4
Señal de alarma

Nadie oyó el primer tañido de la campana fúnebre de la Tierra, ni siquiera los científicos que realizaron el fatídico descubrimiento, en las profundidades de la tierra, en una mina de oro abandonada en Colorado.

Era un experimento atrevido, inimaginable antes de mediados del siglo XX. Cuando el neutrino fue detectado, se vio enseguida que a la Humanidad se le había abierto una nueva ventana al universo. Era algo tan penetrante que atravesaba un planeta con la misma facilidad con que podía usarse la luz a través de una lámina de vidrio para observar los núcleos de los soles.

Especialmente el sol. Los astrónomos estaban convencidos de que entendían las reacciones que accionaban el horno solar, del cual dependía enteramente la vida de la Tierra. En el núcleo del sol, a unas presiones y temperaturas enormes, el hidrógeno se fusionaba en helio produciendo una serie de reacciones que liberaban grandes cantidades de energía. Y, como subproducto accidental, se producían neutrinos.

Al no encontrar los trillones de toneladas de materia más obstáculo en su camino que una espiral de humo, esos neutrinos solares emergieron de su lugar de nacimiento a la velocidad de la luz. En solamente dos segundos alcanzaron el espacio y se expandieron a través del universo. A pesar de los muchos planetas y estrellas que se encontraban a su paso, la mayoría de ellos conseguirían no ser capturados por el fantasma insustancial de la materia «sólida» cuando la misma tierra llegó a su fin.

Ocho minutos después de que hubieran abandonado el sol, una pequeña fracción de torrente solar barrió la Tierra, y una fracción aún menor fue interceptada por los científicos del Colorado. Habían enterrado su material a un kilómetro bajo tierra de forma que las radiaciones menos penetrantes serían filtradas hacia fuera y podrían captar los raros y auténticos mensajeros del núcleo solar. Contando los neutrinos capturados, esperaban estudiar con detalle sus propiedades y llegar a un punto tal que, como podría comprobar cualquier filósofo, estaba hasta entonces excluido del conocimiento humano o de la observación.

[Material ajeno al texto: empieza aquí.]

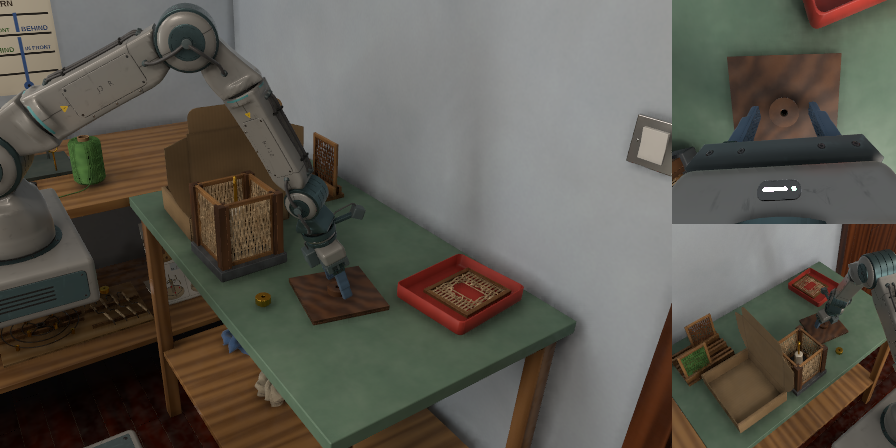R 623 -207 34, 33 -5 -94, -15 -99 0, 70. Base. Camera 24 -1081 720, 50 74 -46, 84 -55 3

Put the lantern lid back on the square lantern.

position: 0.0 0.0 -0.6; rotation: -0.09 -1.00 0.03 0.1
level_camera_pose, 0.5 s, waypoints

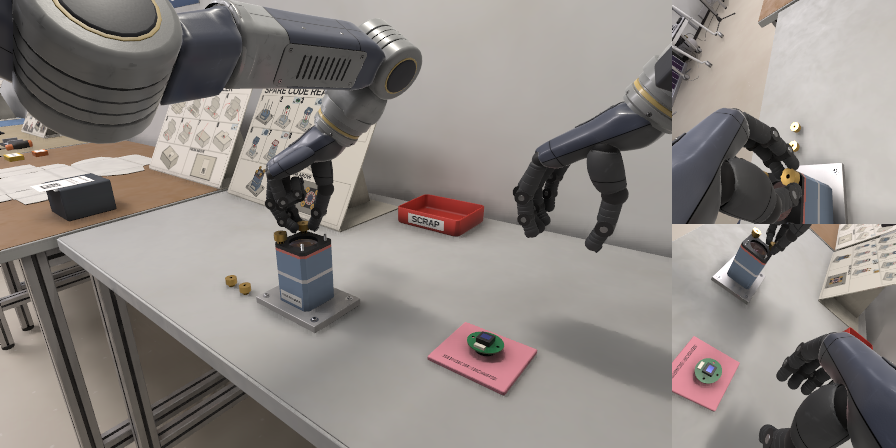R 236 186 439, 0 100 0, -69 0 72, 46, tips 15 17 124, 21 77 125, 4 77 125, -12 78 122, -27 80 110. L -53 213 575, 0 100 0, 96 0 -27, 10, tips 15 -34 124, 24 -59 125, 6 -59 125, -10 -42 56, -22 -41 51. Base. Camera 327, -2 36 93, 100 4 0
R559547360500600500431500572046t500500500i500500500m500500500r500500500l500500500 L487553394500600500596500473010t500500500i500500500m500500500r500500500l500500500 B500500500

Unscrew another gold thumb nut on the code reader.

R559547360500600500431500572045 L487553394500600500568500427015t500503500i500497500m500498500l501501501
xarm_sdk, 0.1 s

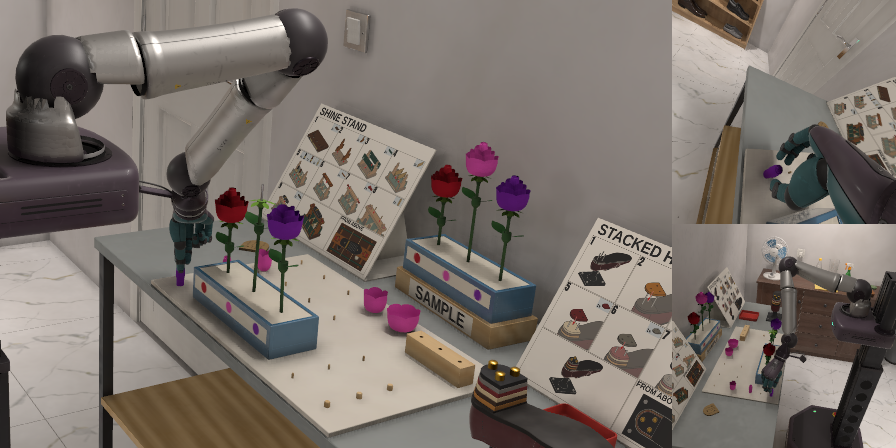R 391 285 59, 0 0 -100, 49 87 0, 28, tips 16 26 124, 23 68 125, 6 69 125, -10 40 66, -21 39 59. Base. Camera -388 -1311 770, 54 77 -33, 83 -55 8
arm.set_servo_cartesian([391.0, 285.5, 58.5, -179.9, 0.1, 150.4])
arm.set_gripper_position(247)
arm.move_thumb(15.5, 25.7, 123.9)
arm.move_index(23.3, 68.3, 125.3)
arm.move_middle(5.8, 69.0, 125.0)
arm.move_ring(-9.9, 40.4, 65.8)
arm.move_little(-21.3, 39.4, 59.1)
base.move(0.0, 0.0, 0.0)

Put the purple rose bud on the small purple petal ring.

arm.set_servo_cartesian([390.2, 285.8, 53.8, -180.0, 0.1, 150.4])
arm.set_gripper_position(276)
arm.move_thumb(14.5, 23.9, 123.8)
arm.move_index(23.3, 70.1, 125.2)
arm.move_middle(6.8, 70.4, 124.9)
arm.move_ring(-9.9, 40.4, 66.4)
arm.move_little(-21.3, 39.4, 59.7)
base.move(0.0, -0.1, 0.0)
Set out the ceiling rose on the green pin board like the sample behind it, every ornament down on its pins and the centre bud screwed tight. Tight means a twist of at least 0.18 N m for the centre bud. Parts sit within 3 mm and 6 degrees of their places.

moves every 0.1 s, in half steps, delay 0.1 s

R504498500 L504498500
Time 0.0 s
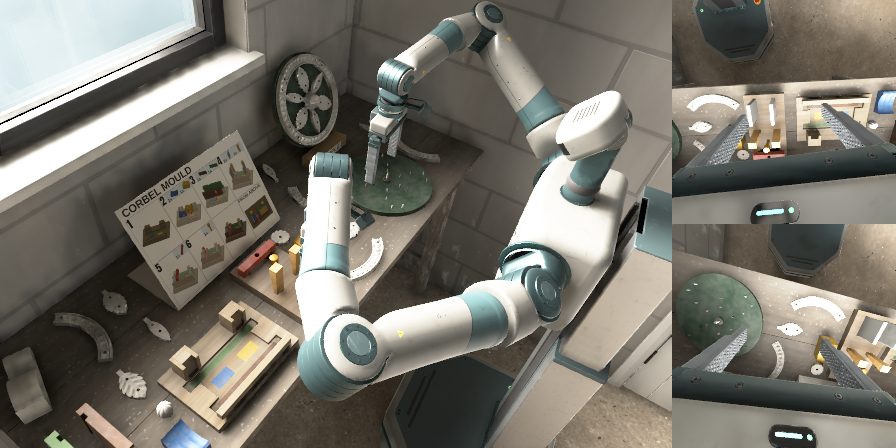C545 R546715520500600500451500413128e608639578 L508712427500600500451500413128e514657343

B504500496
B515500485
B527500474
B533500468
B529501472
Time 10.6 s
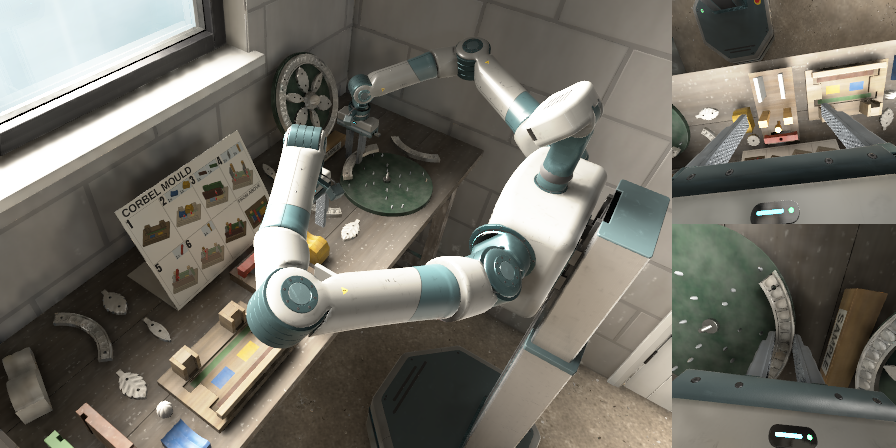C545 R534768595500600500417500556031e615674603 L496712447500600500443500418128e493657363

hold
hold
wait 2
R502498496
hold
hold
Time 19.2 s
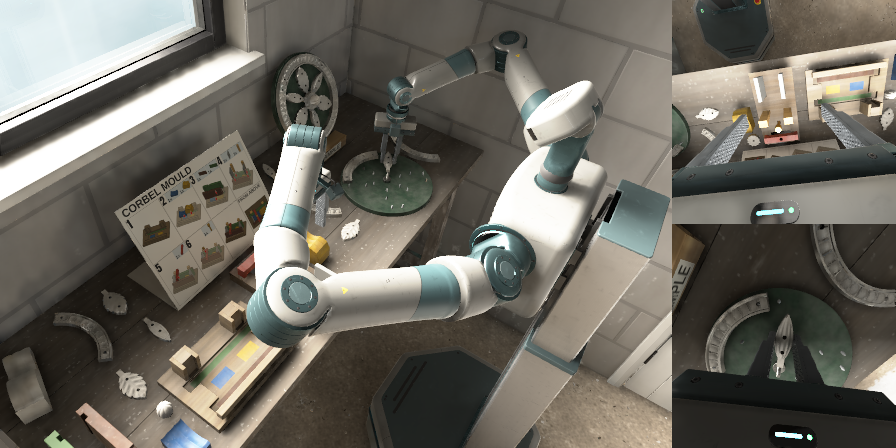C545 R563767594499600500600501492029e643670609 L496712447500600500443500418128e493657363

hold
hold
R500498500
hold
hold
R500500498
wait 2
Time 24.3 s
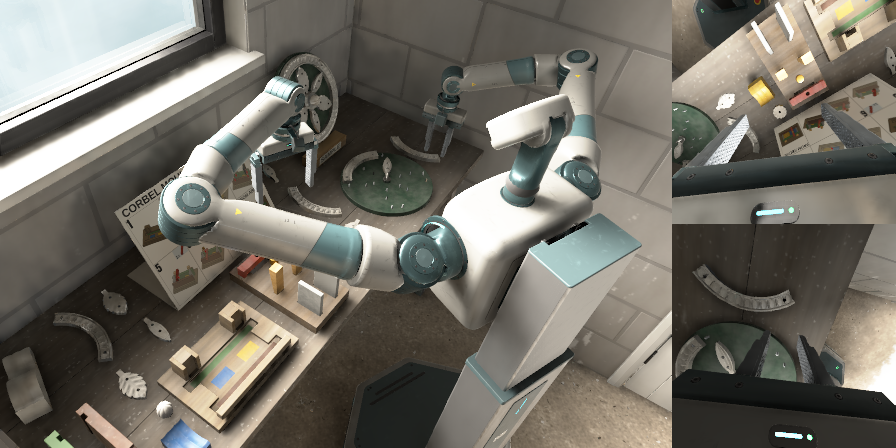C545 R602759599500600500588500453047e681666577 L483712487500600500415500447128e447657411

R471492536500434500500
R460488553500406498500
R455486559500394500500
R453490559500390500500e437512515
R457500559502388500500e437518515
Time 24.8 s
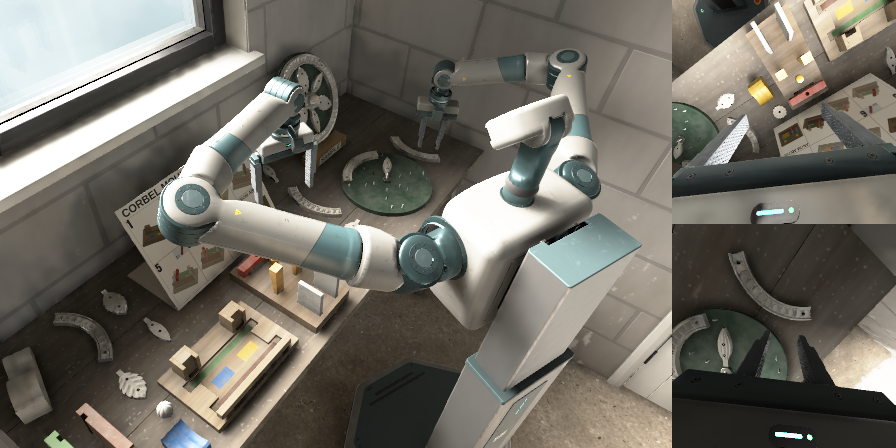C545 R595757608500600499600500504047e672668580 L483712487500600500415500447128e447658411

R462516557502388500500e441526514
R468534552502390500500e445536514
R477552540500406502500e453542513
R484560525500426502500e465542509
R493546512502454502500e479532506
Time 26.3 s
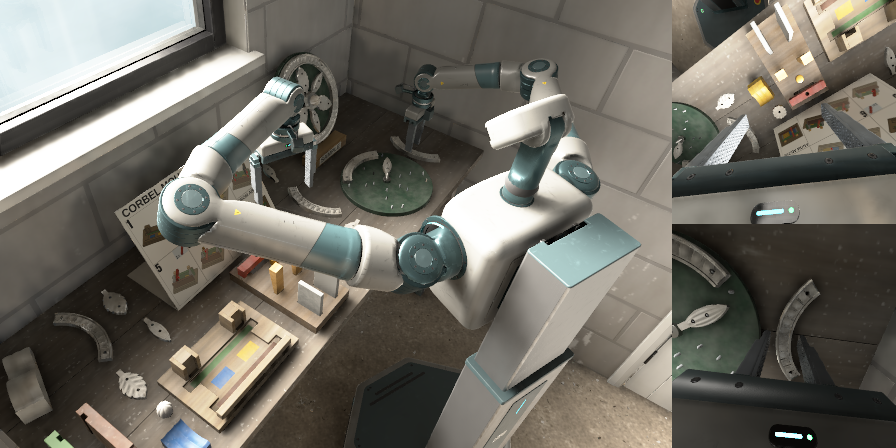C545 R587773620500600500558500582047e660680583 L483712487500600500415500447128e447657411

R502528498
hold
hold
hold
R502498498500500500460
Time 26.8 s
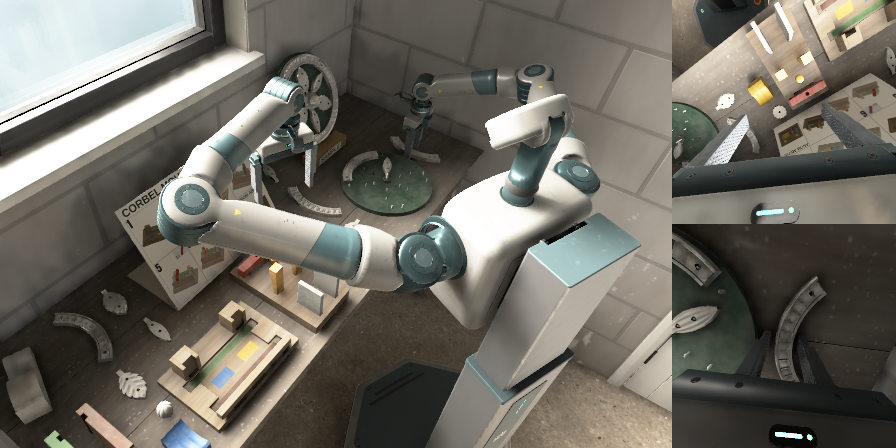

El experimento funcionó, los neutrinos solares fueron detectados. Pero había demasiados pocos. Debería haber habido una cantidad tres o cuatro veces mayor que la que había conseguido capturar la instrumentación masiva. Realmente algo iba mal, y durante los años setenta, el caso de los neutrinos perdidos alcanzó una gran resonancia a nivel científico. El equipo fue revisado una y otra vez, las teorías reexaminadas, y el experimento fue llevado a cabo cientos de veces, siempre con el mismo frustrante resultado.

A finales del siglo XX, los astrofísicos se vieron obligados a aceptar una conclusión preocupante, aunque ninguno se percató de sus consecuencias.

No fallaba ni la teoría ni el equipo. El problema residía en el interior del sol.

El primer encuentro secreto en la historia de la Unión Internacional Astronómica tuvo lugar en el año 2008 en Aspen, Colorado, no muy lejos del escenario de este primer experimento, que ya había sido repetido en una docena de países. Una semana más tarde, el Boletín Especial 55/08 de la IAU, que llevaba como título en clave «Algunas observaciones a las reacciones solares», se encontraba en manos de todos los gobiernos de la Tierra.

Se preveía que cuando la noticia del fin del mundo se filtrara se produciría el pánico. En vez de ello, la reacción general fue la de un perplejo silencio, seguido de un encogerse de hombros y, finalmente, de la reanudación del trabajo cotidiano.

Pocos gobiernos habían mirado jamás más allá de unas elecciones, y pocos indicios más allá de las vidas de sus nietos.

Aunque la Humanidad estuviese sentenciada a muerte, la fecha de ejecución era todavía indefinida. El sol no explotaría durante al menos mil años, ¿y quién podía llorar por la cuadragésima generación?